NanoViricides, Inc. (OTC BB: NNVC.OB) (the "Company"), announced today that it had consummated a closing with Seaside 88, LP ("Seaside"), a Florida limited partnership, on Seaside's purchase of an additional $2.5M of the Company's Series B Convertible Preferred Stock. Seaside has financed several leading-edge bio-pharma companies, including Cytori Therapeutics, Inc., Generex Biotechnology Corporation, and NovaDel Pharma, Inc. among others.
“We are pleased that Seaside has consummated the second follow on investment”
Seaside purchased 250,000 shares of the Company's Series B Preferred Stock at the purchase price of $10.00 per share on December 21. The Company has received $2.5M upon closing, with a net of approximately $2.3M after deducting brokerage commission and expenses.

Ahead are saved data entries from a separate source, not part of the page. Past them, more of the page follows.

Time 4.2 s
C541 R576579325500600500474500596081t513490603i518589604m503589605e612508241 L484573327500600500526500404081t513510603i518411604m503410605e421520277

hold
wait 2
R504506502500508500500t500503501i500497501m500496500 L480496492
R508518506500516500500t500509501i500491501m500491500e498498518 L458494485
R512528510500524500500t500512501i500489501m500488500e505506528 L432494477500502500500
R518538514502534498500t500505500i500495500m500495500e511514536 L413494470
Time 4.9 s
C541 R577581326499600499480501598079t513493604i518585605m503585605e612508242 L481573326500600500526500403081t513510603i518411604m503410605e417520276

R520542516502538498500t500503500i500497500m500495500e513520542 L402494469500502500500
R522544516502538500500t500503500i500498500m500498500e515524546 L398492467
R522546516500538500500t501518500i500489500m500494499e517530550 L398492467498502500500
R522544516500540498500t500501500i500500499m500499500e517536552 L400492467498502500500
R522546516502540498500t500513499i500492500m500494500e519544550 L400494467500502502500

The first conversion of $400,000 of Series B Preferred stock to common stock will take place on January 3, 2011. Additional conversions will follow every fourteen days. The pricing will be based on the same terms and conditions as the first option previously exercised by Seaside.

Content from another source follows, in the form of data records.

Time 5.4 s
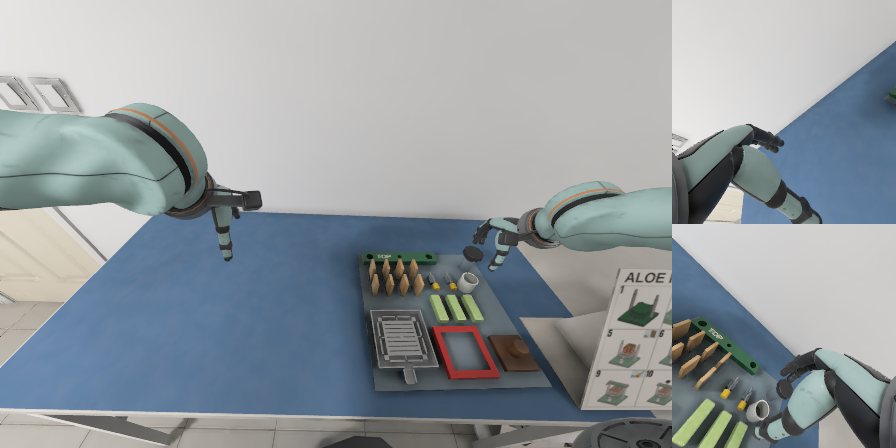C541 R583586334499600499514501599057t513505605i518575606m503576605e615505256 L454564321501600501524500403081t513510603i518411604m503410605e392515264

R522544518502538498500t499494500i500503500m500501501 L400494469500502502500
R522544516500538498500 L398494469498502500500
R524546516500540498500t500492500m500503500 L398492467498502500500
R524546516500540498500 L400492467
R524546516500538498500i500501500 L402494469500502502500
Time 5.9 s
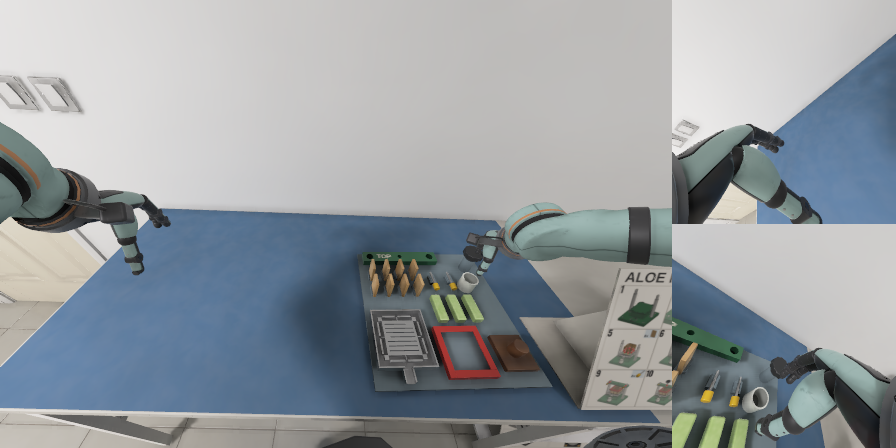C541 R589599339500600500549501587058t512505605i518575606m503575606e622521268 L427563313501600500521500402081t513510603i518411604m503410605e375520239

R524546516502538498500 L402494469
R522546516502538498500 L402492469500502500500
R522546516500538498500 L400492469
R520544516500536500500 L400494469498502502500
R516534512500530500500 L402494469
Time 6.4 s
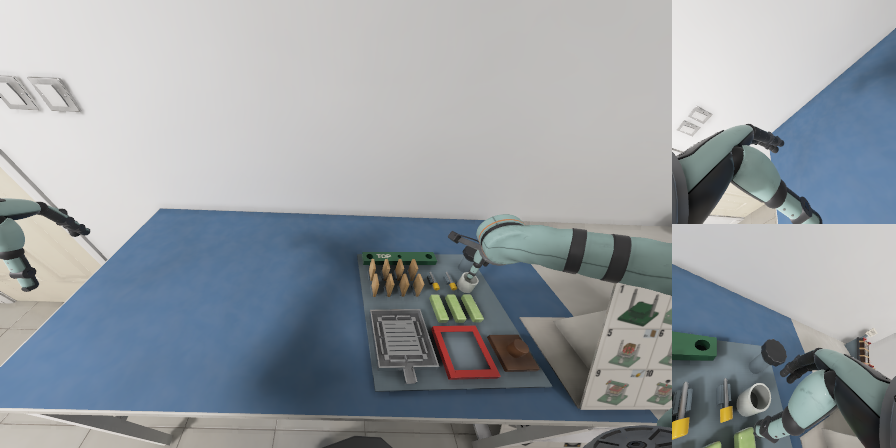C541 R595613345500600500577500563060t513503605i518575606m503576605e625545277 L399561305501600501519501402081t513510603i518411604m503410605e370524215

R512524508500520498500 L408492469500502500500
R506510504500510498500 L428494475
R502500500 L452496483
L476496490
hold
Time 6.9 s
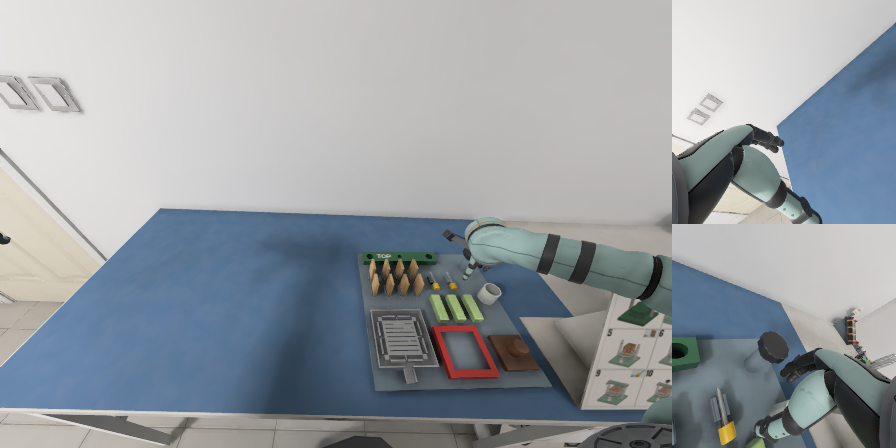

"We are pleased that Seaside has consummated the second follow on investment," said Anil R. Diwan, PhD, President of the Company, adding, "This allows us to continue our drug development programs towards a FDA filing stage."

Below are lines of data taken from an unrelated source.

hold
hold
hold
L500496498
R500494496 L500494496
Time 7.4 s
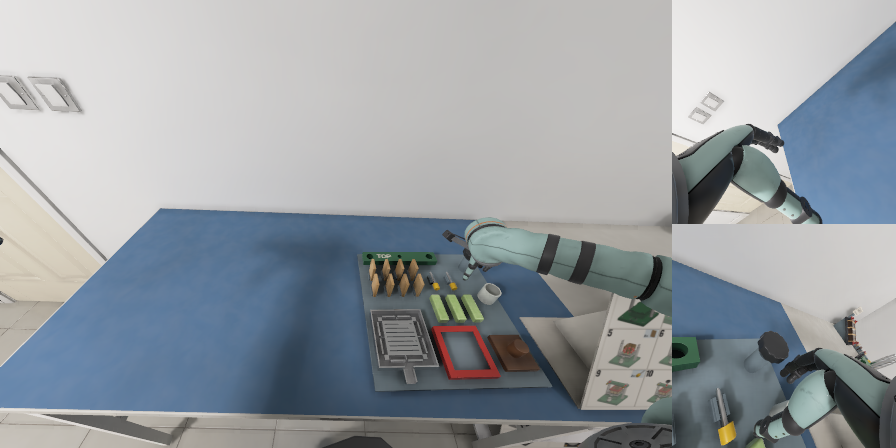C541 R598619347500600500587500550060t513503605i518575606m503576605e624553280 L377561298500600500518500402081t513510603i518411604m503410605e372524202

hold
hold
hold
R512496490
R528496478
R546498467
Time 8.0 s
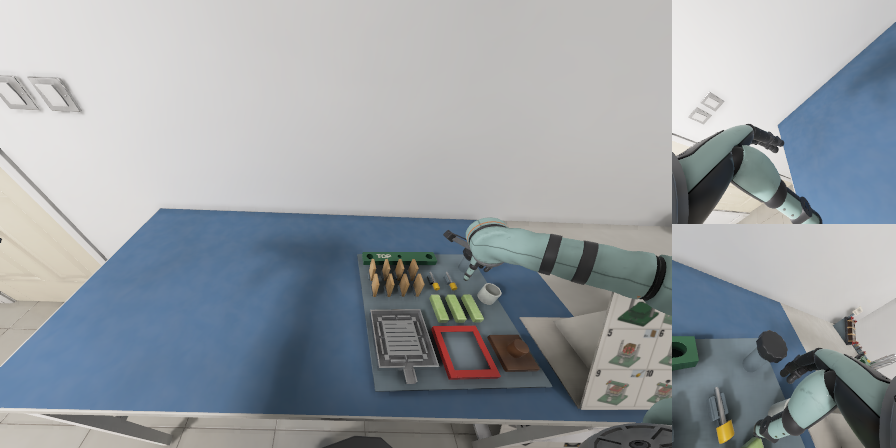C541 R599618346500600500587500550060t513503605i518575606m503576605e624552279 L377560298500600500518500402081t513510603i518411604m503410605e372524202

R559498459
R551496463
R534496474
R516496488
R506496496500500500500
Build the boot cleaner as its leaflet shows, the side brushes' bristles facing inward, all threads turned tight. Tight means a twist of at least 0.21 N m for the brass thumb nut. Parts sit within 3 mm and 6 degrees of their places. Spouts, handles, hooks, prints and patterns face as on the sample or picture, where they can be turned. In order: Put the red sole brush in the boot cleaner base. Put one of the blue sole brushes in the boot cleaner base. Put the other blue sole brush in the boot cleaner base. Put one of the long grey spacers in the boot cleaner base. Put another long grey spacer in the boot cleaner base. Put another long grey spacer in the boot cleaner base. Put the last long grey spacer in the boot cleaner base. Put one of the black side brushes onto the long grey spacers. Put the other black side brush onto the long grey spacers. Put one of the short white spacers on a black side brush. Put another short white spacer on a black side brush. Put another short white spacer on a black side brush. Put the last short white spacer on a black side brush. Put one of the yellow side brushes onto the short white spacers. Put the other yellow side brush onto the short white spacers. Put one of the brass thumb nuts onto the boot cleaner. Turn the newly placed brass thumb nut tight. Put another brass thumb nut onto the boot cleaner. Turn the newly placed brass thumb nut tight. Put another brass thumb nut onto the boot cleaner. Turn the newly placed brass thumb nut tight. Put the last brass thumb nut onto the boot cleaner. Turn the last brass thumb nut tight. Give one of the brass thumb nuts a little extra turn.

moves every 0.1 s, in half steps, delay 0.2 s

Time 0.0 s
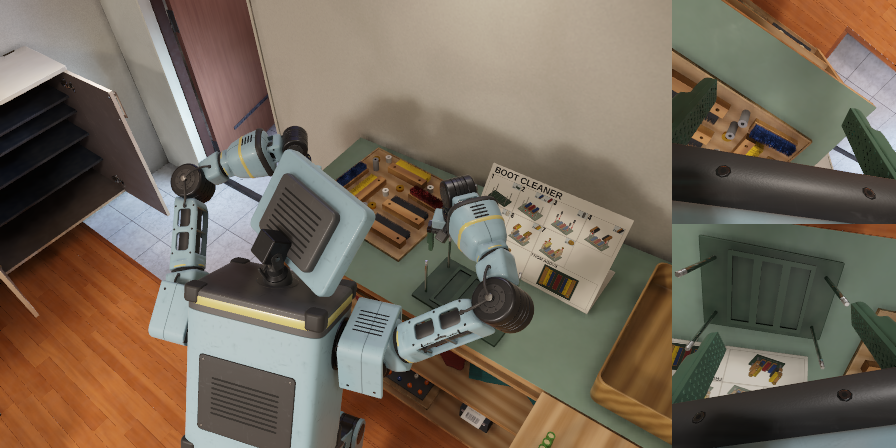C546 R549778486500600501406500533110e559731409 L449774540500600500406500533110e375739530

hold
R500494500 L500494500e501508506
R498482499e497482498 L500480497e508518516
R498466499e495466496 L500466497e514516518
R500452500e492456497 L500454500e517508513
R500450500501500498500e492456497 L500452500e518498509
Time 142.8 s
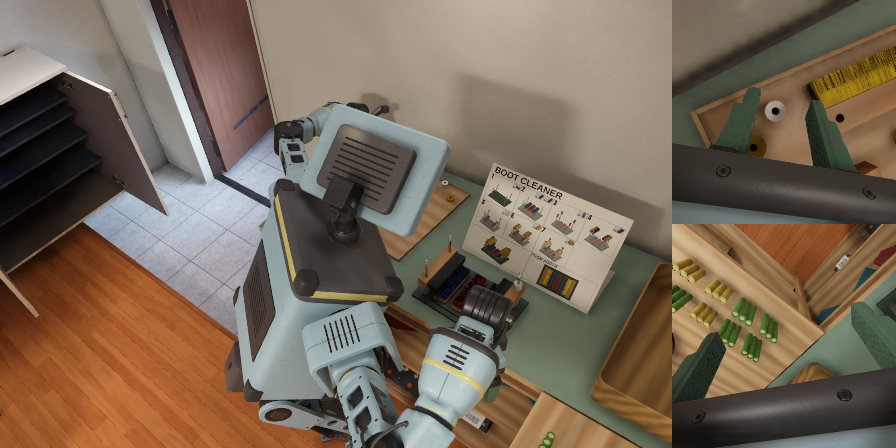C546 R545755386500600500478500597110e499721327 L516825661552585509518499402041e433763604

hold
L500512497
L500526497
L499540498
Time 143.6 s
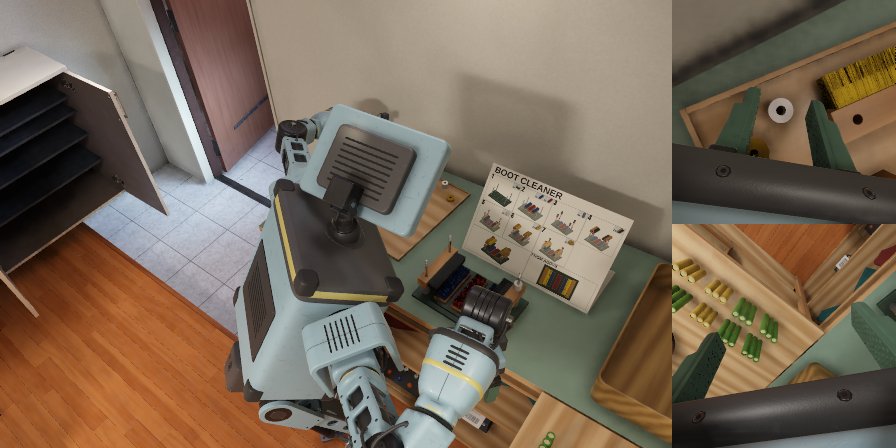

"We now have more than 24 months of cash in hand, based on current rate of expenditure. This additional investment further strengthens our financial position," said Eugene Seymour, MD, MPH, CEO of the Company.
On September 16, 2010, NanoViricides entered into a Letter Agreement with Seaside for the purchase and sale of 250,000 shares of its Series B Preferred Stock at the purchase price of $10.00 per share. Pursuant to said Letter Agreement, Seaside had also agreed to purchase an additional $2.5M of the Company's Series B Convertible Preferred Stock within 90 days of the closing of the first follow on sale.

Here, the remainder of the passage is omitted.